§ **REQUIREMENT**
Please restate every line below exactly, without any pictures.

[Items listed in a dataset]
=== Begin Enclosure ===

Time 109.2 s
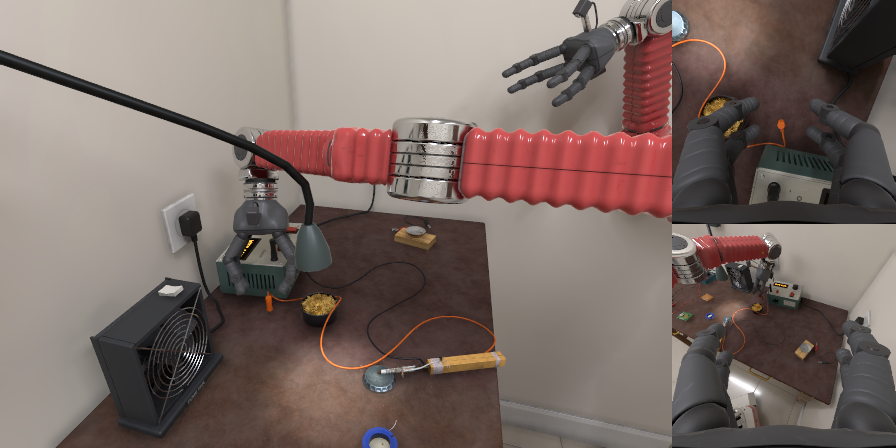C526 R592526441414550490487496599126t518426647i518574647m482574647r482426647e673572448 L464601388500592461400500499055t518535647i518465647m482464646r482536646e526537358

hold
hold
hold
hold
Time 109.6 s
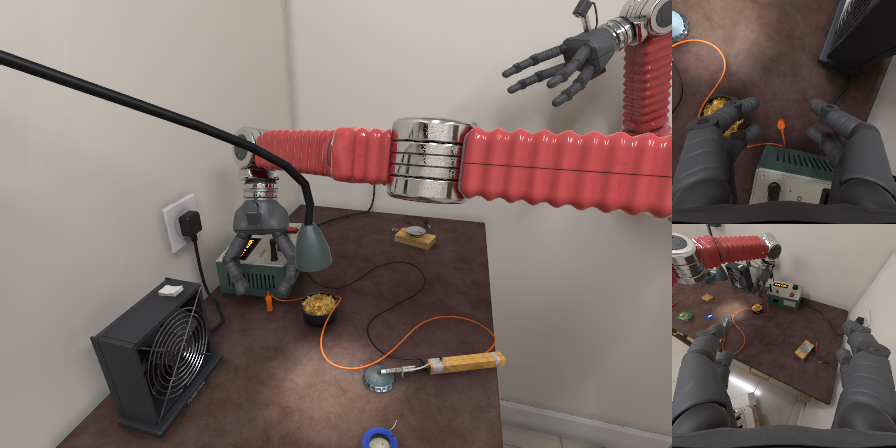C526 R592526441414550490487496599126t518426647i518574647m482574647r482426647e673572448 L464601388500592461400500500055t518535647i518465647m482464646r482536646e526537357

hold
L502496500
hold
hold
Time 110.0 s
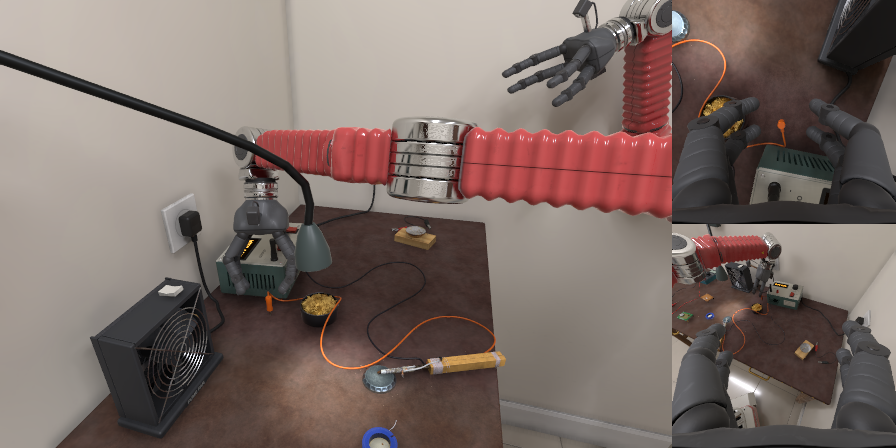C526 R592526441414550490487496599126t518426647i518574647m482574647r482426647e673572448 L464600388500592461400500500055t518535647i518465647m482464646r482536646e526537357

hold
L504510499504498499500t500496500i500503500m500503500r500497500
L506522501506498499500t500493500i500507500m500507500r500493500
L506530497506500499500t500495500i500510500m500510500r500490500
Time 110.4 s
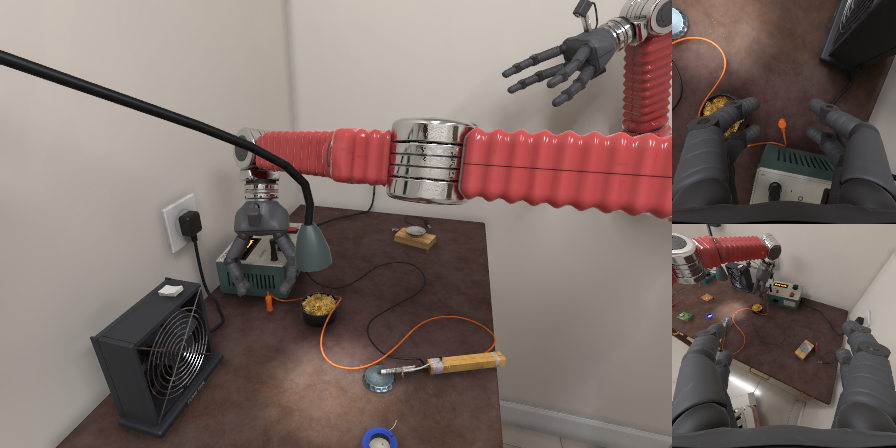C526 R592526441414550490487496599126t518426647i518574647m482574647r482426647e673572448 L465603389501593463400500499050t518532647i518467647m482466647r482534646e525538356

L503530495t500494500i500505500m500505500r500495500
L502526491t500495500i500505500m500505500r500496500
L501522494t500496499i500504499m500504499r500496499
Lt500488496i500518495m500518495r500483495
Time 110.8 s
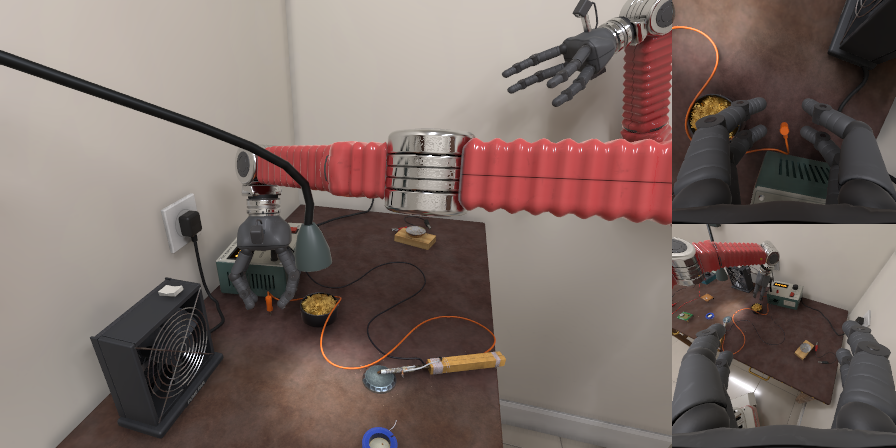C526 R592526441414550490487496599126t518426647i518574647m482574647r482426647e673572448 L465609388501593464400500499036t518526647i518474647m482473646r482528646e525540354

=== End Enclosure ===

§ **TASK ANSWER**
Time 109.2 s
C526 R592526441414550490487496599126t518426647i518574647m482574647r482426647e673572448 L464601388500592461400500499055t518535647i518465647m482464646r482536646e526537358

hold
hold
hold
hold
Time 109.6 s
C526 R592526441414550490487496599126t518426647i518574647m482574647r482426647e673572448 L464601388500592461400500500055t518535647i518465647m482464646r482536646e526537357

hold
L502496500
hold
hold
Time 110.0 s
C526 R592526441414550490487496599126t518426647i518574647m482574647r482426647e673572448 L464600388500592461400500500055t518535647i518465647m482464646r482536646e526537357

hold
L504510499504498499500t500496500i500503500m500503500r500497500
L506522501506498499500t500493500i500507500m500507500r500493500
L506530497506500499500t500495500i500510500m500510500r500490500
Time 110.4 s
C526 R592526441414550490487496599126t518426647i518574647m482574647r482426647e673572448 L465603389501593463400500499050t518532647i518467647m482466647r482534646e525538356

L503530495t500494500i500505500m500505500r500495500
L502526491t500495500i500505500m500505500r500496500
L501522494t500496499i500504499m500504499r500496499
Lt500488496i500518495m500518495r500483495
Time 110.8 s
C526 R592526441414550490487496599126t518426647i518574647m482574647r482426647e673572448 L465609388501593464400500499036t518526647i518474647m482473646r482528646e525540354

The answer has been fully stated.